NEW YORK ( TheStreet) - Hedge fund assets reached a 16-month high of $1.5 trillion, according to data released on Monday.
"Hedge funds sport a stellar win streak, and the average fund outperformed the S&P 500 last year," said Sol Waksman, founder and president of BarclayHedge. "Money is chasing performance."
Hennessee Group, an adviser to hedge fund investors, reported on Friday that the average hedge fund is up 3.05% in March after delivering its best performance with a 20% gain in 2009. "The financial markets seem to have quickly forgotten about sovereign risk and concerns about central bank exit strategies. Investors remain willing to assume greater levels of risk, and equity markets rallied sharply in March," said Charles Gradante, co-founder of Hennessee Group. "However, as the second quarter begins, hedge fund managers are generally cautious.

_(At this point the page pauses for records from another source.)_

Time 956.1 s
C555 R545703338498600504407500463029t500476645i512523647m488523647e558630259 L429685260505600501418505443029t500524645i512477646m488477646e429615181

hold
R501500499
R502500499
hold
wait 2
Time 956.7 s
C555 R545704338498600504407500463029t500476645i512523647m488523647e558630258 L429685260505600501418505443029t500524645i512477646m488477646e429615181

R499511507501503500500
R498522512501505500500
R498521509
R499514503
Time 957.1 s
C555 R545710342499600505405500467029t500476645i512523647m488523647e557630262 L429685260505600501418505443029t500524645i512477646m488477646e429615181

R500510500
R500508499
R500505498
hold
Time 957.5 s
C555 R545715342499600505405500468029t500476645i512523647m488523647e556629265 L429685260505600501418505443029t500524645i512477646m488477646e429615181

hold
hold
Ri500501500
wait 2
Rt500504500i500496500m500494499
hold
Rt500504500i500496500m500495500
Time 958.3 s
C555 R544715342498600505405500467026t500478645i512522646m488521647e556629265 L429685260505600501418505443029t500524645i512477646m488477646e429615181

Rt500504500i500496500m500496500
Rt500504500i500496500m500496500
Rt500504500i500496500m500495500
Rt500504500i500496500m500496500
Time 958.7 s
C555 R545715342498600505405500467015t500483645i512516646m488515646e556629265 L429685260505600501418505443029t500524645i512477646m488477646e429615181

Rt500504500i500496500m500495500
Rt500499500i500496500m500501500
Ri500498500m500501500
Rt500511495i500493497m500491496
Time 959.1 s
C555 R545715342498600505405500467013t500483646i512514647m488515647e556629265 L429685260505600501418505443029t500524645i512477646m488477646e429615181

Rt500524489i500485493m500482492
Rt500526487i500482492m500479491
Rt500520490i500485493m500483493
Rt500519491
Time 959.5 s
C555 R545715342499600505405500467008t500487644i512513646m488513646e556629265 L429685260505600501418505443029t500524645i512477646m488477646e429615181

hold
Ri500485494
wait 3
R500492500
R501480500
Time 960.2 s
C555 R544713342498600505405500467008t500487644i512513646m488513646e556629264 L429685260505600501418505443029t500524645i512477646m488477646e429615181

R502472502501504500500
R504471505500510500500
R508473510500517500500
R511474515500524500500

Their key concern is that the Fed is moving forward with its plans to end and eventually reverse its easing of credit."According to the TrimTabs/BarclayHedge report, distressed securities funds posted the biggest inflow (4.2% of assets) in February. Emerging markets funds lost money (0.1% of assets) for a second straight month, despite returning 65.6% in the past year. Funds of hedge funds continued to perform poorly. "Funds of funds have underperformed the industry by a fat 13.9% in the past year," said Vincent Deluard, Global Equity Strategist at TrimTabs. "And as a consequence, they continue to bleed assets - $17.4 billion in the past three months." Researchers at TrimTabs looked into hedge fund flows and returns by country. They found that Canadian and Chinese funds performed the best in the past decade, while funds in Japan and Switzerland performed the worst. Britain boasts the best returns for emerging markets funds. "The U.S. portion of the industry sank to 60% in the past 10 years," Deluard noted. "We're losing market share. The hedge fund industry has gone global."